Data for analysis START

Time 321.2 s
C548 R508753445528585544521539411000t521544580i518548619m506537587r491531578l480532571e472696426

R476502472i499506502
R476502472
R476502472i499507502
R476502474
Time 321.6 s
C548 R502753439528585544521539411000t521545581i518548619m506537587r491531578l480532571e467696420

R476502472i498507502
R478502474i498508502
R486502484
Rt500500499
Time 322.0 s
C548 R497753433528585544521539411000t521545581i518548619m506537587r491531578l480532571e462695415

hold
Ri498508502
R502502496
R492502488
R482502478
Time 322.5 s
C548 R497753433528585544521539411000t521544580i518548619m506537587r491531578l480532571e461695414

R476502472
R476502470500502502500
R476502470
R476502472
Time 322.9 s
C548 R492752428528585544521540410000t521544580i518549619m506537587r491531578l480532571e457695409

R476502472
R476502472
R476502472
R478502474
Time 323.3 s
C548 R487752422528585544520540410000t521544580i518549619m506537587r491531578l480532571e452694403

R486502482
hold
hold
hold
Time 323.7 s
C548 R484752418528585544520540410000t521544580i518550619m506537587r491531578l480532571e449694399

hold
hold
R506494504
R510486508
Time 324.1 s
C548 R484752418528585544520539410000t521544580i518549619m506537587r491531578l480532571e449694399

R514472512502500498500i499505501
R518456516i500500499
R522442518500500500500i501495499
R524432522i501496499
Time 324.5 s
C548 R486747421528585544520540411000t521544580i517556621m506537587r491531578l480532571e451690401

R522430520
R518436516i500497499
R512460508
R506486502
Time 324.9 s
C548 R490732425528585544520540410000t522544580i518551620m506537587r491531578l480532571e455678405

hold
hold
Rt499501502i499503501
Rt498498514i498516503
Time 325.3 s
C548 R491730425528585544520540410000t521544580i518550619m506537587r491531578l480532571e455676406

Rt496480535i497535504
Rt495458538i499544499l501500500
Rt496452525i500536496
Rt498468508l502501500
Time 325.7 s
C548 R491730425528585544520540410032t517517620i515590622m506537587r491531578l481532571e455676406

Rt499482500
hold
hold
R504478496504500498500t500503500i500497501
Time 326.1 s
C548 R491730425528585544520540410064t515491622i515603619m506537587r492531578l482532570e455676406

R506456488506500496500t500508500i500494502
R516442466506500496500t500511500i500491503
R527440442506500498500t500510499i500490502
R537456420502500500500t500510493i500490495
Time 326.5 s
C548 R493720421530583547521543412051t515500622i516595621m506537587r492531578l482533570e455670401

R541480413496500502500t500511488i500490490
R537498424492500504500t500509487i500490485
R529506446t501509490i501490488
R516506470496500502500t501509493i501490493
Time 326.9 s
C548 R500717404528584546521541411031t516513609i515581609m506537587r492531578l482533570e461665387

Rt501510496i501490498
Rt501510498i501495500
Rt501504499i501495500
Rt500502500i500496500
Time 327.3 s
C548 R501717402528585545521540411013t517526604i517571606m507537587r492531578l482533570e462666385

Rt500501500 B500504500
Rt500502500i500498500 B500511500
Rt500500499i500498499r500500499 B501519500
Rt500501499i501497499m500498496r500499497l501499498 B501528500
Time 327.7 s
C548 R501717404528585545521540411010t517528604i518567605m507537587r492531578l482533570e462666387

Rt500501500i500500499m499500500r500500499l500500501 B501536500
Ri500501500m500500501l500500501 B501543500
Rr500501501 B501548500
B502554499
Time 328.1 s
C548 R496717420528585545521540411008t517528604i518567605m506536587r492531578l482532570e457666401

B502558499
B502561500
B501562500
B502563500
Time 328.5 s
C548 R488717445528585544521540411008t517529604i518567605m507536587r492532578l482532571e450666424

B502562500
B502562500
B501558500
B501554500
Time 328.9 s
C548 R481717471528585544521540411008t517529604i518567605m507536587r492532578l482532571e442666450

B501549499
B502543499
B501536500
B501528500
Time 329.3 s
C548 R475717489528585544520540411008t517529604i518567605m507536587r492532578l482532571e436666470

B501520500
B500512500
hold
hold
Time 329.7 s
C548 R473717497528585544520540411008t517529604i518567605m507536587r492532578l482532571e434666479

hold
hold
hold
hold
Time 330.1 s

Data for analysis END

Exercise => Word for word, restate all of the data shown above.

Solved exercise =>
Time 321.2 s
C548 R508753445528585544521539411000t521544580i518548619m506537587r491531578l480532571e472696426

R476502472i499506502
R476502472
R476502472i499507502
R476502474
Time 321.6 s
C548 R502753439528585544521539411000t521545581i518548619m506537587r491531578l480532571e467696420

R476502472i498507502
R478502474i498508502
R486502484
Rt500500499
Time 322.0 s
C548 R497753433528585544521539411000t521545581i518548619m506537587r491531578l480532571e462695415

hold
Ri498508502
R502502496
R492502488
R482502478
Time 322.5 s
C548 R497753433528585544521539411000t521544580i518548619m506537587r491531578l480532571e461695414

R476502472
R476502470500502502500
R476502470
R476502472
Time 322.9 s
C548 R492752428528585544521540410000t521544580i518549619m506537587r491531578l480532571e457695409

R476502472
R476502472
R476502472
R478502474
Time 323.3 s
C548 R487752422528585544520540410000t521544580i518549619m506537587r491531578l480532571e452694403

R486502482
hold
hold
hold
Time 323.7 s
C548 R484752418528585544520540410000t521544580i518550619m506537587r491531578l480532571e449694399

hold
hold
R506494504
R510486508
Time 324.1 s
C548 R484752418528585544520539410000t521544580i518549619m506537587r491531578l480532571e449694399

R514472512502500498500i499505501
R518456516i500500499
R522442518500500500500i501495499
R524432522i501496499
Time 324.5 s
C548 R486747421528585544520540411000t521544580i517556621m506537587r491531578l480532571e451690401

R522430520
R518436516i500497499
R512460508
R506486502
Time 324.9 s
C548 R490732425528585544520540410000t522544580i518551620m506537587r491531578l480532571e455678405

hold
hold
Rt499501502i499503501
Rt498498514i498516503
Time 325.3 s
C548 R491730425528585544520540410000t521544580i518550619m506537587r491531578l480532571e455676406

Rt496480535i497535504
Rt495458538i499544499l501500500
Rt496452525i500536496
Rt498468508l502501500
Time 325.7 s
C548 R491730425528585544520540410032t517517620i515590622m506537587r491531578l481532571e455676406

Rt499482500
hold
hold
R504478496504500498500t500503500i500497501
Time 326.1 s
C548 R491730425528585544520540410064t515491622i515603619m506537587r492531578l482532570e455676406

R506456488506500496500t500508500i500494502
R516442466506500496500t500511500i500491503
R527440442506500498500t500510499i500490502
R537456420502500500500t500510493i500490495
Time 326.5 s
C548 R493720421530583547521543412051t515500622i516595621m506537587r492531578l482533570e455670401

R541480413496500502500t500511488i500490490
R537498424492500504500t500509487i500490485
R529506446t501509490i501490488
R516506470496500502500t501509493i501490493
Time 326.9 s
C548 R500717404528584546521541411031t516513609i515581609m506537587r492531578l482533570e461665387

Rt501510496i501490498
Rt501510498i501495500
Rt501504499i501495500
Rt500502500i500496500
Time 327.3 s
C548 R501717402528585545521540411013t517526604i517571606m507537587r492531578l482533570e462666385

Rt500501500 B500504500
Rt500502500i500498500 B500511500
Rt500500499i500498499r500500499 B501519500
Rt500501499i501497499m500498496r500499497l501499498 B501528500
Time 327.7 s
C548 R501717404528585545521540411010t517528604i518567605m507537587r492531578l482533570e462666387

Rt500501500i500500499m499500500r500500499l500500501 B501536500
Ri500501500m500500501l500500501 B501543500
Rr500501501 B501548500
B502554499
Time 328.1 s
C548 R496717420528585545521540411008t517528604i518567605m506536587r492531578l482532570e457666401

B502558499
B502561500
B501562500
B502563500
Time 328.5 s
C548 R488717445528585544521540411008t517529604i518567605m507536587r492532578l482532571e450666424

B502562500
B502562500
B501558500
B501554500
Time 328.9 s
C548 R481717471528585544521540411008t517529604i518567605m507536587r492532578l482532571e442666450

B501549499
B502543499
B501536500
B501528500
Time 329.3 s
C548 R475717489528585544520540411008t517529604i518567605m507536587r492532578l482532571e436666470

B501520500
B500512500
hold
hold
Time 329.7 s
C548 R473717497528585544520540411008t517529604i518567605m507536587r492532578l482532571e434666479

hold
hold
hold
hold
Time 330.1 s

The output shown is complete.